A former Brat Packer who stars in The Secret Life of the American Teenager, Molly Ringwald knows plenty about adolescent angst. But being mom to Mathilda, 6, and fraternal twins Adele and Roman, 1, is an entirely different role for the 42-year-old actress and author.

By Patty A. Martinez

How did Mathilda take the news that she was getting a baby brother and sister?

It was an adjustment for her after being an only child for so many years. To keep it positive, we turned the twins' births into a celebration for her too. Before they were born we planned a "big-sister party" so she would have something to look forward to. We invited friends to bring presents for Mathilda in honor of her becoming a big sister.

It must be nice to have another pair of hands to help out with the twins.

She'll give them a bottle every once in a while, but her main job is to run around and make them laugh.

What was the biggest challenge going from one kid to three?

The lack of sleep! My husband, Panio (a writer and book editor), and I used to get up when Mathilda did. Now when she comes into our room, we give her a timer set for 30 minutes and tell her to come back when it rings.

Mathilda sounds like a handful.

She's very opinionated, so it's hard for her to hear that there's another way to do things. We work on that a lot. And apparently it's emphasized at school too. One day she came home and said, "I need to learn to be flexible." I thought to myself, "Where did she get that word?" It turns out her teacher told her that!

What's your favorite moment of the day as a family?

Dinner is our special sharing time.

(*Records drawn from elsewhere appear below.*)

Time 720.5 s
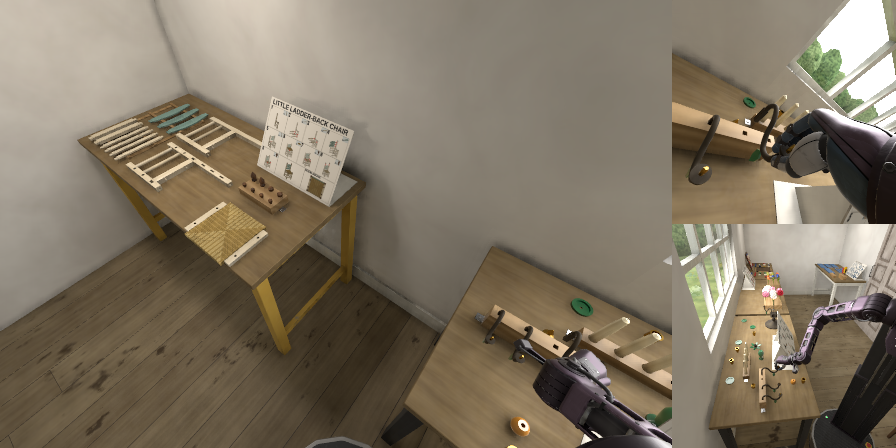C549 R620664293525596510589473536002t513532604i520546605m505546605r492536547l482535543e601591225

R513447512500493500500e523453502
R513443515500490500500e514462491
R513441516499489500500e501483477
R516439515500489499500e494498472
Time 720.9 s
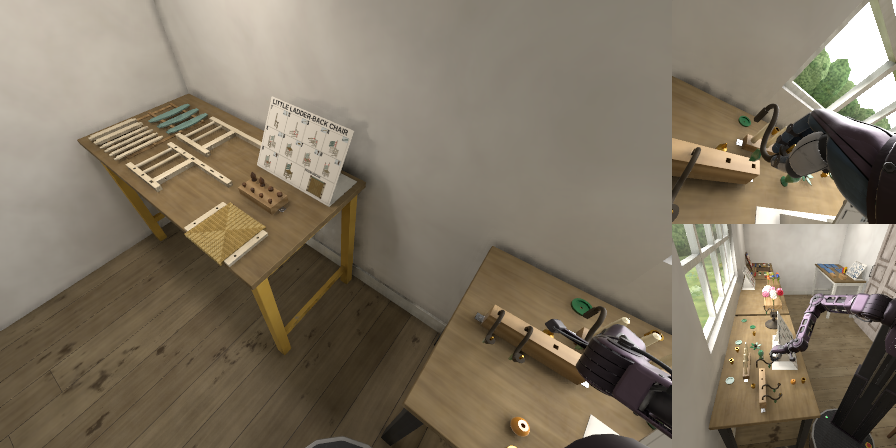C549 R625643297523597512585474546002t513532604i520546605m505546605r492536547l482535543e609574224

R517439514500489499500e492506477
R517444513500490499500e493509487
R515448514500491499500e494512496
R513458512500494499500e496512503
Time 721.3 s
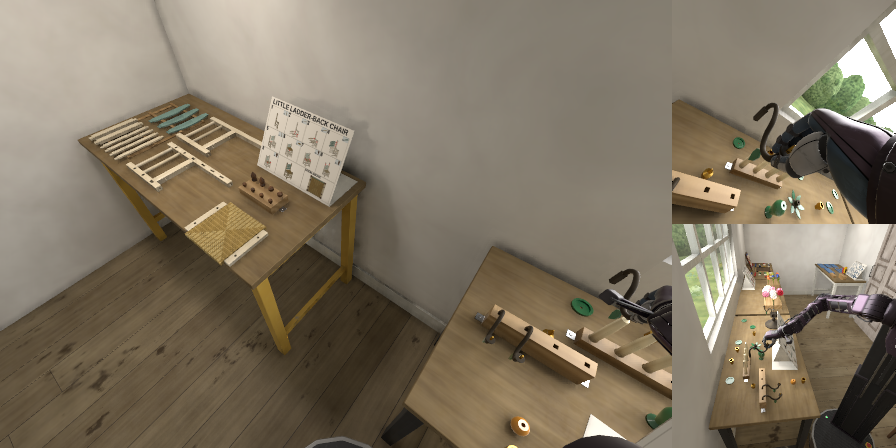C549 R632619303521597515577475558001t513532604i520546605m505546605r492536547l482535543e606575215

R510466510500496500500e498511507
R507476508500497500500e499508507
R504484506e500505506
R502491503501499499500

We sit down and talk about the day's high and low, or what Mathilda calls "rose and thorn." We explain what went well and what was challenging.

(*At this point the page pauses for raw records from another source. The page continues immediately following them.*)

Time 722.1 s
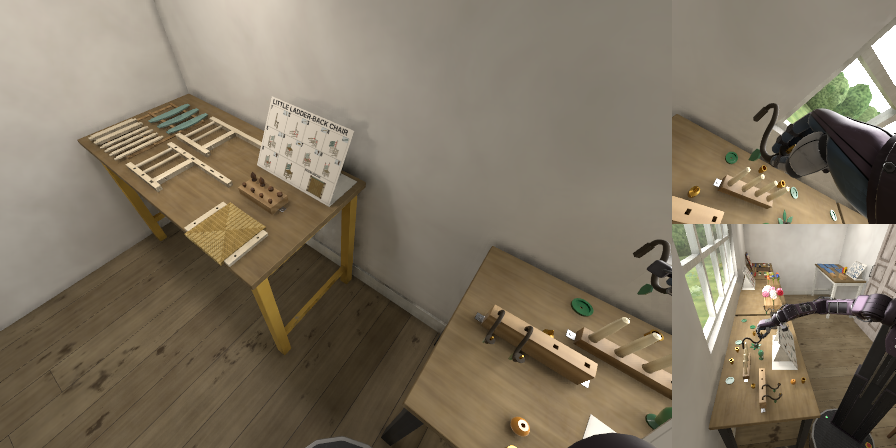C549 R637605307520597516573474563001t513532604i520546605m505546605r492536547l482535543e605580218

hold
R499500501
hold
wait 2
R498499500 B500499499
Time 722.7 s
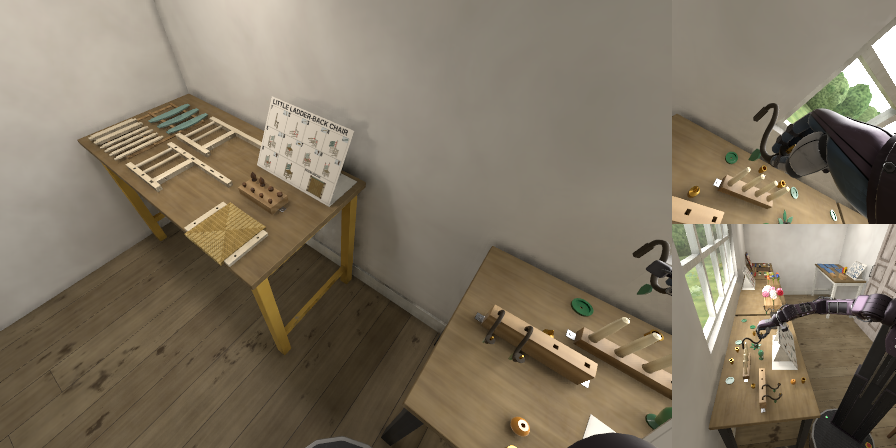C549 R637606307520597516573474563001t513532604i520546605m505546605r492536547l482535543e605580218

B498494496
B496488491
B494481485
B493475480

Does Mathilda remind you of yourself at her age?

Absolutely. She's creative and has a big imagination like I did. She also takes an art class, and she just played Tiger Lily in Peter Pan.

And whom do Adele and Roman take after?

It's still early, but personality-wise, Roman is incredibly happy and smiley, while Adele is more watchful and stoic. And they both look a little like Mathilda, although they don't resemble each other at all!

What was the hardest part about growing up in the public eye?

Feeling like I couldn't make a mistake without the world knowing about it. And it's important for people to slip up once in a while—that's how they grow.

Was it cool being part of the Brat Pack?

That term came from a magazine article; it's not like we were in a special club! But it was exciting making original movies—and of course it was so inspiring to work with director John Hughes.

In your book Getting the Pretty Back, you talk about motherhood, friendship, and fitness. What's the biggest lesson for readers?

That a woman who is confident can do anything! I want women to embrace their inner girls—when they were fearless—and pair that with the life experience that comes with adulthood. It truly is the best of both worlds.

Fast Facts

How you know her: Besides her Brat Pack flicks, she appeared in Cabaret and Sweet Charity on Broadway.

Favorite fashion tips for busy moms: "If you find something you like, buy it in every color! And definitely get to know a good tailor."

What's in a name: "Since Panio is Greek he wants the kids to call him baba, but Mathilda rebelled when she was 4 and only calls him daddy."

Guilty obsession: "Craigslist and eBay! I'm very into recycling and have furnished the house with items from online postings."

Love at first bite: "Panio won me over on our first date by making tzatziki. It was very romantic—even with all that garlic!"